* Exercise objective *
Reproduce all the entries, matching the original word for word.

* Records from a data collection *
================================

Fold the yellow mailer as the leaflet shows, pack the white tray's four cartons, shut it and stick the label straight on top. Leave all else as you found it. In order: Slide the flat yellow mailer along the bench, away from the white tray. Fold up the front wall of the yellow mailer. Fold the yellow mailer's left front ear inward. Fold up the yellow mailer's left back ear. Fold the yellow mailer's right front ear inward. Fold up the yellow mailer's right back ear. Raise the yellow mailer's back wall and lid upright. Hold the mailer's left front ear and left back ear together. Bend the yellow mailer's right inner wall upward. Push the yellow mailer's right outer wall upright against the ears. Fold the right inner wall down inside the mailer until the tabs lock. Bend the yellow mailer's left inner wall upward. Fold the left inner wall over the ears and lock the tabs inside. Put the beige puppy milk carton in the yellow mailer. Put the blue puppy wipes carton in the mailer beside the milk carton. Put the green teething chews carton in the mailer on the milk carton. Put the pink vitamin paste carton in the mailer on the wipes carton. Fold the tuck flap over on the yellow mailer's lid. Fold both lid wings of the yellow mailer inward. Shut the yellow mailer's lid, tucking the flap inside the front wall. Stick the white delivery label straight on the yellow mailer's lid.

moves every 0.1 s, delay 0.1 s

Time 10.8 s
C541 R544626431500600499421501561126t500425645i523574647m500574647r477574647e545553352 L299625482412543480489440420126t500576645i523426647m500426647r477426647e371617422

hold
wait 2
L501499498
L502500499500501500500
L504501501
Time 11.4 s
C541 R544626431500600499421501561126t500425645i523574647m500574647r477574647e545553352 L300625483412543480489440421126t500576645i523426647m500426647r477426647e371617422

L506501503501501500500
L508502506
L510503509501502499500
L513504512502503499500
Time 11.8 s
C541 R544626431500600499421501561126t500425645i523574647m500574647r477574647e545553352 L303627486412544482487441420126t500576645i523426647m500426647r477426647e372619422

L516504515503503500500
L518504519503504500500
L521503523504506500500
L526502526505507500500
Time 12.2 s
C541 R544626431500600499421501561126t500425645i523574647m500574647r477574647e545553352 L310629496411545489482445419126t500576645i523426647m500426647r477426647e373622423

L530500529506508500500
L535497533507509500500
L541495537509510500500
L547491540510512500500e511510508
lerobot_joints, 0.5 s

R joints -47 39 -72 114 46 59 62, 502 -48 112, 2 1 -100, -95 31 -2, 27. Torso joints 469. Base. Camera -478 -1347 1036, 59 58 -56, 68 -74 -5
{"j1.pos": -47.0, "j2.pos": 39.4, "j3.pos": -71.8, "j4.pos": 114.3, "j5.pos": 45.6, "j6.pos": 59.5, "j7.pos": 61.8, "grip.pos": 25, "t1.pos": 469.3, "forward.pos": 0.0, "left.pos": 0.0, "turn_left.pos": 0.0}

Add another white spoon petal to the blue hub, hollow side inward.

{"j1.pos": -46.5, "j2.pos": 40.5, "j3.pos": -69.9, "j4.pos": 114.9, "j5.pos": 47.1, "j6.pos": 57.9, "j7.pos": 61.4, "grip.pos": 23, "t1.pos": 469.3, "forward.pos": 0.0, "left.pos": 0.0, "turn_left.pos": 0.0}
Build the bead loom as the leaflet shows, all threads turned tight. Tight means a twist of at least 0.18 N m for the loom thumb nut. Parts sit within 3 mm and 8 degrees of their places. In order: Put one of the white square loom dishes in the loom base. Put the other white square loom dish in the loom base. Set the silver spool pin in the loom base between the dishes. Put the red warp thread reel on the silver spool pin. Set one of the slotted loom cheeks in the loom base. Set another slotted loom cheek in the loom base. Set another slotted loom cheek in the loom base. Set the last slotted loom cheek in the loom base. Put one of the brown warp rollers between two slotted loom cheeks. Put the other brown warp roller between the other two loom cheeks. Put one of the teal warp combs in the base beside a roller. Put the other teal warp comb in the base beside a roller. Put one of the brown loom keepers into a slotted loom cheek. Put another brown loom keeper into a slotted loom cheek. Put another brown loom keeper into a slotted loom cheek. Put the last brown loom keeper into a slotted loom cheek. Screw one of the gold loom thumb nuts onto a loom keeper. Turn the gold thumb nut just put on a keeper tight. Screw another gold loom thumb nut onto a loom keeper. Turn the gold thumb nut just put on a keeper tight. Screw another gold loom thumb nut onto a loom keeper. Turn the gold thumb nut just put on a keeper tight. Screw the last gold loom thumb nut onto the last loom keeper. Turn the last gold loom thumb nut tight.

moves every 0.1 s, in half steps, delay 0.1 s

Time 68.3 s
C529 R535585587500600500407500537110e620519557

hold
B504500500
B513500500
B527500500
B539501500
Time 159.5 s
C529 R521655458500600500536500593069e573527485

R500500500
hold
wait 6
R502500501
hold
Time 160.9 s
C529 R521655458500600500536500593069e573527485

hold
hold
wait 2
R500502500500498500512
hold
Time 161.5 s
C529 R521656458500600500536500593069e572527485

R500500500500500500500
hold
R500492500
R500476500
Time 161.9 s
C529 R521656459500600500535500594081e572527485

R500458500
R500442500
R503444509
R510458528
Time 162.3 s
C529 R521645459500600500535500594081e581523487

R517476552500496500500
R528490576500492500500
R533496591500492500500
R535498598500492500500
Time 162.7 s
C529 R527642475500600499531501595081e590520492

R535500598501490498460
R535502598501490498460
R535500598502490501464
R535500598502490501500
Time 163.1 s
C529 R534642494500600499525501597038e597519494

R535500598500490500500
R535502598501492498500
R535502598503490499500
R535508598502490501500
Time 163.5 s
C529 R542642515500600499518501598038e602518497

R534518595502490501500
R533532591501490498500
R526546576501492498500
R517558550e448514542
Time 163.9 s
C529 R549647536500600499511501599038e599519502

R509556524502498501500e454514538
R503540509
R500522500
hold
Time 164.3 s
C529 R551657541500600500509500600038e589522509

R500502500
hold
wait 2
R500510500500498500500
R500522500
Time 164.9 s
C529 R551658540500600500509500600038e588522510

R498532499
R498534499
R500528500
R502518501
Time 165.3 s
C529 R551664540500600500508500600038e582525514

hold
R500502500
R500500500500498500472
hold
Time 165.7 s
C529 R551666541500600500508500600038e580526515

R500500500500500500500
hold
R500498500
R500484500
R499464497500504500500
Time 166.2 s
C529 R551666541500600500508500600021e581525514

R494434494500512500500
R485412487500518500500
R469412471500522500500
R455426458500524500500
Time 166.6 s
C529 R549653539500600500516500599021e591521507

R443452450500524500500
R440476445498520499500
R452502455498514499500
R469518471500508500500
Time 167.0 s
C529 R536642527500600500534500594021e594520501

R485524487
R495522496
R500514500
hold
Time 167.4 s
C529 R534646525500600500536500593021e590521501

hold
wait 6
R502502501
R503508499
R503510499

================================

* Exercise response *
Fold the yellow mailer as the leaflet shows, pack the white tray's four cartons, shut it and stick the label straight on top. Leave all else as you found it. In order: Slide the flat yellow mailer along the bench, away from the white tray. Fold up the front wall of the yellow mailer. Fold the yellow mailer's left front ear inward. Fold up the yellow mailer's left back ear. Fold the yellow mailer's right front ear inward. Fold up the yellow mailer's right back ear. Raise the yellow mailer's back wall and lid upright. Hold the mailer's left front ear and left back ear together. Bend the yellow mailer's right inner wall upward. Push the yellow mailer's right outer wall upright against the ears. Fold the right inner wall down inside the mailer until the tabs lock. Bend the yellow mailer's left inner wall upward. Fold the left inner wall over the ears and lock the tabs inside. Put the beige puppy milk carton in the yellow mailer. Put the blue puppy wipes carton in the mailer beside the milk carton. Put the green teething chews carton in the mailer on the milk carton. Put the pink vitamin paste carton in the mailer on the wipes carton. Fold the tuck flap over on the yellow mailer's lid. Fold both lid wings of the yellow mailer inward. Shut the yellow mailer's lid, tucking the flap inside the front wall. Stick the white delivery label straight on the yellow mailer's lid.

moves every 0.1 s, delay 0.1 s

Time 10.8 s
C541 R544626431500600499421501561126t500425645i523574647m500574647r477574647e545553352 L299625482412543480489440420126t500576645i523426647m500426647r477426647e371617422

hold
wait 2
L501499498
L502500499500501500500
L504501501
Time 11.4 s
C541 R544626431500600499421501561126t500425645i523574647m500574647r477574647e545553352 L300625483412543480489440421126t500576645i523426647m500426647r477426647e371617422

L506501503501501500500
L508502506
L510503509501502499500
L513504512502503499500
Time 11.8 s
C541 R544626431500600499421501561126t500425645i523574647m500574647r477574647e545553352 L303627486412544482487441420126t500576645i523426647m500426647r477426647e372619422

L516504515503503500500
L518504519503504500500
L521503523504506500500
L526502526505507500500
Time 12.2 s
C541 R544626431500600499421501561126t500425645i523574647m500574647r477574647e545553352 L310629496411545489482445419126t500576645i523426647m500426647r477426647e373622423

L530500529506508500500
L535497533507509500500
L541495537509510500500
L547491540510512500500e511510508
lerobot_joints, 0.5 s

R joints -47 39 -72 114 46 59 62, 502 -48 112, 2 1 -100, -95 31 -2, 27. Torso joints 469. Base. Camera -478 -1347 1036, 59 58 -56, 68 -74 -5
{"j1.pos": -47.0, "j2.pos": 39.4, "j3.pos": -71.8, "j4.pos": 114.3, "j5.pos": 45.6, "j6.pos": 59.5, "j7.pos": 61.8, "grip.pos": 25, "t1.pos": 469.3, "forward.pos": 0.0, "left.pos": 0.0, "turn_left.pos": 0.0}

Add another white spoon petal to the blue hub, hollow side inward.

{"j1.pos": -46.5, "j2.pos": 40.5, "j3.pos": -69.9, "j4.pos": 114.9, "j5.pos": 47.1, "j6.pos": 57.9, "j7.pos": 61.4, "grip.pos": 23, "t1.pos": 469.3, "forward.pos": 0.0, "left.pos": 0.0, "turn_left.pos": 0.0}
Build the bead loom as the leaflet shows, all threads turned tight. Tight means a twist of at least 0.18 N m for the loom thumb nut. Parts sit within 3 mm and 8 degrees of their places. In order: Put one of the white square loom dishes in the loom base. Put the other white square loom dish in the loom base. Set the silver spool pin in the loom base between the dishes. Put the red warp thread reel on the silver spool pin. Set one of the slotted loom cheeks in the loom base. Set another slotted loom cheek in the loom base. Set another slotted loom cheek in the loom base. Set the last slotted loom cheek in the loom base. Put one of the brown warp rollers between two slotted loom cheeks. Put the other brown warp roller between the other two loom cheeks. Put one of the teal warp combs in the base beside a roller. Put the other teal warp comb in the base beside a roller. Put one of the brown loom keepers into a slotted loom cheek. Put another brown loom keeper into a slotted loom cheek. Put another brown loom keeper into a slotted loom cheek. Put the last brown loom keeper into a slotted loom cheek. Screw one of the gold loom thumb nuts onto a loom keeper. Turn the gold thumb nut just put on a keeper tight. Screw another gold loom thumb nut onto a loom keeper. Turn the gold thumb nut just put on a keeper tight. Screw another gold loom thumb nut onto a loom keeper. Turn the gold thumb nut just put on a keeper tight. Screw the last gold loom thumb nut onto the last loom keeper. Turn the last gold loom thumb nut tight.

moves every 0.1 s, in half steps, delay 0.1 s

Time 68.3 s
C529 R535585587500600500407500537110e620519557

hold
B504500500
B513500500
B527500500
B539501500
Time 159.5 s
C529 R521655458500600500536500593069e573527485

R500500500
hold
wait 6
R502500501
hold
Time 160.9 s
C529 R521655458500600500536500593069e573527485

hold
hold
wait 2
R500502500500498500512
hold
Time 161.5 s
C529 R521656458500600500536500593069e572527485

R500500500500500500500
hold
R500492500
R500476500
Time 161.9 s
C529 R521656459500600500535500594081e572527485

R500458500
R500442500
R503444509
R510458528
Time 162.3 s
C529 R521645459500600500535500594081e581523487

R517476552500496500500
R528490576500492500500
R533496591500492500500
R535498598500492500500
Time 162.7 s
C529 R527642475500600499531501595081e590520492

R535500598501490498460
R535502598501490498460
R535500598502490501464
R535500598502490501500
Time 163.1 s
C529 R534642494500600499525501597038e597519494

R535500598500490500500
R535502598501492498500
R535502598503490499500
R535508598502490501500
Time 163.5 s
C529 R542642515500600499518501598038e602518497

R534518595502490501500
R533532591501490498500
R526546576501492498500
R517558550e448514542
Time 163.9 s
C529 R549647536500600499511501599038e599519502

R509556524502498501500e454514538
R503540509
R500522500
hold
Time 164.3 s
C529 R551657541500600500509500600038e589522509

R500502500
hold
wait 2
R500510500500498500500
R500522500
Time 164.9 s
C529 R551658540500600500509500600038e588522510

R498532499
R498534499
R500528500
R502518501
Time 165.3 s
C529 R551664540500600500508500600038e582525514

hold
R500502500
R500500500500498500472
hold
Time 165.7 s
C529 R551666541500600500508500600038e580526515

R500500500500500500500
hold
R500498500
R500484500
R499464497500504500500
Time 166.2 s
C529 R551666541500600500508500600021e581525514

R494434494500512500500
R485412487500518500500
R469412471500522500500
R455426458500524500500
Time 166.6 s
C529 R549653539500600500516500599021e591521507

R443452450500524500500
R440476445498520499500
R452502455498514499500
R469518471500508500500
Time 167.0 s
C529 R536642527500600500534500594021e594520501

R485524487
R495522496
R500514500
hold
Time 167.4 s
C529 R534646525500600500536500593021e590521501

hold
wait 6
R502502501
R503508499
R503510499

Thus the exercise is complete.